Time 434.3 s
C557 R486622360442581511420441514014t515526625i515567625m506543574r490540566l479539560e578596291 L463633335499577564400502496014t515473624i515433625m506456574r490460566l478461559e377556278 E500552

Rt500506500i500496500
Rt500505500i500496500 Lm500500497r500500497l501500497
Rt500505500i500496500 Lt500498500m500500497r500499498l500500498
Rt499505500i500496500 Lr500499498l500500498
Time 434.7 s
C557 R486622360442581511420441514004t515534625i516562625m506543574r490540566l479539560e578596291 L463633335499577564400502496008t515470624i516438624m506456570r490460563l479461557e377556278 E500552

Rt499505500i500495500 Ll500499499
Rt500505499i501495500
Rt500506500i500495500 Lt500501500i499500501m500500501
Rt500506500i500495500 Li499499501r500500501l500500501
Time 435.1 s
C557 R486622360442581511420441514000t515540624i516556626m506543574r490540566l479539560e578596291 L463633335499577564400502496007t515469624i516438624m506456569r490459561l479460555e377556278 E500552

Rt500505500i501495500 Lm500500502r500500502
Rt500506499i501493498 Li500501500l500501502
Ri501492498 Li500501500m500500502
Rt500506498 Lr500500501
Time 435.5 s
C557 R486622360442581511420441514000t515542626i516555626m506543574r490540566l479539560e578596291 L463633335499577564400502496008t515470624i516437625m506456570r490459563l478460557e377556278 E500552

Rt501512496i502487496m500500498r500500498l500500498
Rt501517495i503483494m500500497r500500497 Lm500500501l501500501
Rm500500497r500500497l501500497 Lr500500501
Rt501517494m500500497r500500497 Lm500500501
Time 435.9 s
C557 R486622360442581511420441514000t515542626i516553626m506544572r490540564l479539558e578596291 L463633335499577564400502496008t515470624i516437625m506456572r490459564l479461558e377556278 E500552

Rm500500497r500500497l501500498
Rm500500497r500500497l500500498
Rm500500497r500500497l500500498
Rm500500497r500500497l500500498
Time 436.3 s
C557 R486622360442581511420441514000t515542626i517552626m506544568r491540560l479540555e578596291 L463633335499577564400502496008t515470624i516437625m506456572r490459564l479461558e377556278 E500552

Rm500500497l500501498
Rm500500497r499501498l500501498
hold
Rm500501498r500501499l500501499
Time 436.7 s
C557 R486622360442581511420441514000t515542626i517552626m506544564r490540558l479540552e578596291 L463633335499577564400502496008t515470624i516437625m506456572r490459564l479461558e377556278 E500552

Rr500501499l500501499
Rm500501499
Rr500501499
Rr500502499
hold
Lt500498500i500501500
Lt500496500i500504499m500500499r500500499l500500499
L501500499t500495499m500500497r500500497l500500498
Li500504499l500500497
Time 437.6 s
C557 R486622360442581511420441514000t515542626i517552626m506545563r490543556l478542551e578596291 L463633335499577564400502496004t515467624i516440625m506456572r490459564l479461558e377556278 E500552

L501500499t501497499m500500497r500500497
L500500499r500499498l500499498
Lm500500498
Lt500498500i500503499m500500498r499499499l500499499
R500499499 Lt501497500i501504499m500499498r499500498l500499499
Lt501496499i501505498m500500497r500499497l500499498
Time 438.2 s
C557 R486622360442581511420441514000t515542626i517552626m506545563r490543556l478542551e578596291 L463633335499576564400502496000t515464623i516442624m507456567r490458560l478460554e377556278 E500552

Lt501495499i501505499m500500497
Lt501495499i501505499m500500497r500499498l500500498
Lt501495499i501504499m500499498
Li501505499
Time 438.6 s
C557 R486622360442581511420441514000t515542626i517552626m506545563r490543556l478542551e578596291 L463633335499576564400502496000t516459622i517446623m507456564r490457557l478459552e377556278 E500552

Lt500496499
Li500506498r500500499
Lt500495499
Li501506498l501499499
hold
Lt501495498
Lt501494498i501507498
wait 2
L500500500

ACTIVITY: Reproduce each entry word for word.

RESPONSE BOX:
Time 434.3 s
C557 R486622360442581511420441514014t515526625i515567625m506543574r490540566l479539560e578596291 L463633335499577564400502496014t515473624i515433625m506456574r490460566l478461559e377556278 E500552

Rt500506500i500496500
Rt500505500i500496500 Lm500500497r500500497l501500497
Rt500505500i500496500 Lt500498500m500500497r500499498l500500498
Rt499505500i500496500 Lr500499498l500500498
Time 434.7 s
C557 R486622360442581511420441514004t515534625i516562625m506543574r490540566l479539560e578596291 L463633335499577564400502496008t515470624i516438624m506456570r490460563l479461557e377556278 E500552

Rt499505500i500495500 Ll500499499
Rt500505499i501495500
Rt500506500i500495500 Lt500501500i499500501m500500501
Rt500506500i500495500 Li499499501r500500501l500500501
Time 435.1 s
C557 R486622360442581511420441514000t515540624i516556626m506543574r490540566l479539560e578596291 L463633335499577564400502496007t515469624i516438624m506456569r490459561l479460555e377556278 E500552

Rt500505500i501495500 Lm500500502r500500502
Rt500506499i501493498 Li500501500l500501502
Ri501492498 Li500501500m500500502
Rt500506498 Lr500500501
Time 435.5 s
C557 R486622360442581511420441514000t515542626i516555626m506543574r490540566l479539560e578596291 L463633335499577564400502496008t515470624i516437625m506456570r490459563l478460557e377556278 E500552

Rt501512496i502487496m500500498r500500498l500500498
Rt501517495i503483494m500500497r500500497 Lm500500501l501500501
Rm500500497r500500497l501500497 Lr500500501
Rt501517494m500500497r500500497 Lm500500501
Time 435.9 s
C557 R486622360442581511420441514000t515542626i516553626m506544572r490540564l479539558e578596291 L463633335499577564400502496008t515470624i516437625m506456572r490459564l479461558e377556278 E500552

Rm500500497r500500497l501500498
Rm500500497r500500497l500500498
Rm500500497r500500497l500500498
Rm500500497r500500497l500500498
Time 436.3 s
C557 R486622360442581511420441514000t515542626i517552626m506544568r491540560l479540555e578596291 L463633335499577564400502496008t515470624i516437625m506456572r490459564l479461558e377556278 E500552

Rm500500497l500501498
Rm500500497r499501498l500501498
hold
Rm500501498r500501499l500501499
Time 436.7 s
C557 R486622360442581511420441514000t515542626i517552626m506544564r490540558l479540552e578596291 L463633335499577564400502496008t515470624i516437625m506456572r490459564l479461558e377556278 E500552

Rr500501499l500501499
Rm500501499
Rr500501499
Rr500502499
hold
Lt500498500i500501500
Lt500496500i500504499m500500499r500500499l500500499
L501500499t500495499m500500497r500500497l500500498
Li500504499l500500497
Time 437.6 s
C557 R486622360442581511420441514000t515542626i517552626m506545563r490543556l478542551e578596291 L463633335499577564400502496004t515467624i516440625m506456572r490459564l479461558e377556278 E500552

L501500499t501497499m500500497r500500497
L500500499r500499498l500499498
Lm500500498
Lt500498500i500503499m500500498r499499499l500499499
R500499499 Lt501497500i501504499m500499498r499500498l500499499
Lt501496499i501505498m500500497r500499497l500499498
Time 438.2 s
C557 R486622360442581511420441514000t515542626i517552626m506545563r490543556l478542551e578596291 L463633335499576564400502496000t515464623i516442624m507456567r490458560l478460554e377556278 E500552

Lt501495499i501505499m500500497
Lt501495499i501505499m500500497r500499498l500500498
Lt501495499i501504499m500499498
Li501505499
Time 438.6 s
C557 R486622360442581511420441514000t515542626i517552626m506545563r490543556l478542551e578596291 L463633335499576564400502496000t516459622i517446623m507456564r490457557l478459552e377556278 E500552

Lt500496499
Li500506498r500500499
Lt500495499
Li501506498l501499499
hold
Lt501495498
Lt501494498i501507498
wait 2
L500500500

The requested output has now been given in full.